Mesembryanthemum crystallinum is a plant that is native to Africa, Sinai, Canary Islands, and southern Europe. It has also been naturalized in other parts of the world including North America, South America, Australia, and various islands in both the Pacific and Atlantic. This plant is often grown as an ornamental. It can be found at altitudes ranging from sea level to 100 meters. Mesembryanthemum crystallinum grows in coastal bluffs, cliffs, ballast dumps, and disturbed ground on a variety of soil types. It can tolerate poor or saline soils due to its unique physiology and ability to accumulate salt. This plant tends not to grow in shady areas. It is commonly known as common iceplant, crystalline iceplant, or ice plant in English, while other languages have their own names such as herba gelada in Catalan and Isört in Swedish.

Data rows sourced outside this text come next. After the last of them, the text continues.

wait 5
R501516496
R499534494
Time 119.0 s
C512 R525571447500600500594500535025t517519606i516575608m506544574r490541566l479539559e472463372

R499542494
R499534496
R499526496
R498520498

Mesembryanthemum crystallinum is a sturdy plant that can grow up to 1 meter wide and has a small basal non-flowering rosette. Its common name, “ice plant,” reflects the large, white, glistening bladder cells that cover the plant. These bladder cells function to reserve water and are especially prominent on the receptacle. The plant can live as an annual, biennial or perennial, and typically completes its life cycle within a few months depending on environmental conditions. Mesembryanthemum crystallinum blooms prolifically from April to September, with white or rose-colored flowers. The plant’s stems are trailing and dichotomously branched up to 1 meter long, with sessile or petiolate leaves that are ovate or spathulate and have undulated margins. The plant is pollinated by insects and produces brown, rough seeds with minute tubercles. Mesembryanthemum nodiflorum is similar to M. crystallinum, but smaller in size, while Mesembryanthemum guerichianum has larger flowers and is exceedingly papillose.

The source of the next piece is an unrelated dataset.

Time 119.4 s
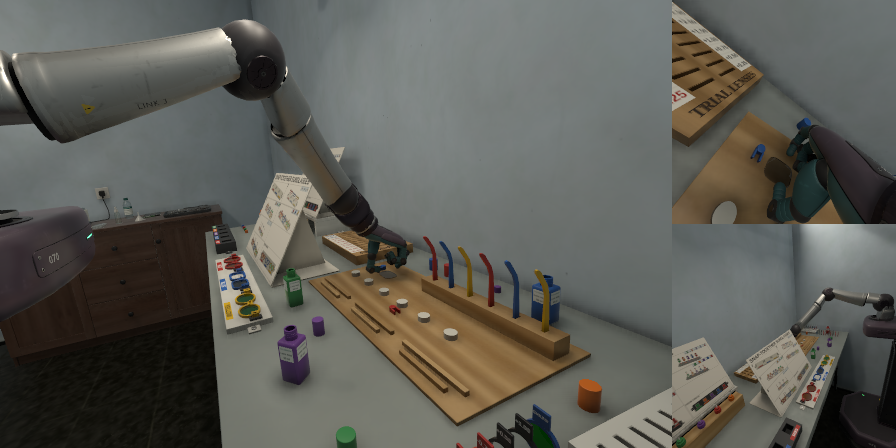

The plant, Mesembryanthemum crystallinum, is an ornamental plant that can also be occasionally cultivated for its edible leaves. It is easy to grow and thrives in a wide range of soil types. It prefers well-drained soil and grows best in sunny positions. The plant cannot grow in the shade and is not very hardy, being killed even by light frost. It is usually grown as a half-hardy annual and is sown in a greenhouse in the spring for summer bedding. The plant has few problems with pests or diseases, but young plants are prone to root rot and damping off unless given plenty of ventilation and dry growing conditions. The leaves and stems of the plant may be eaten raw or cooked, and can be used as a spinach substitute. They have an acid flavor, are thick, succulent, and slightly salty. The seeds can also be eaten, and the crushed leaves can be used as a soap substitute and have some medicinal uses. The plant has become widespread throughout the world due to its use to treat scurvy by sailors, its popularity as an ornamental potted plant aboard ships, and its occurrence in ballast dumps. The plant can be propagated by seed, which should be sown in the spring in a greenhouse and not overwatered.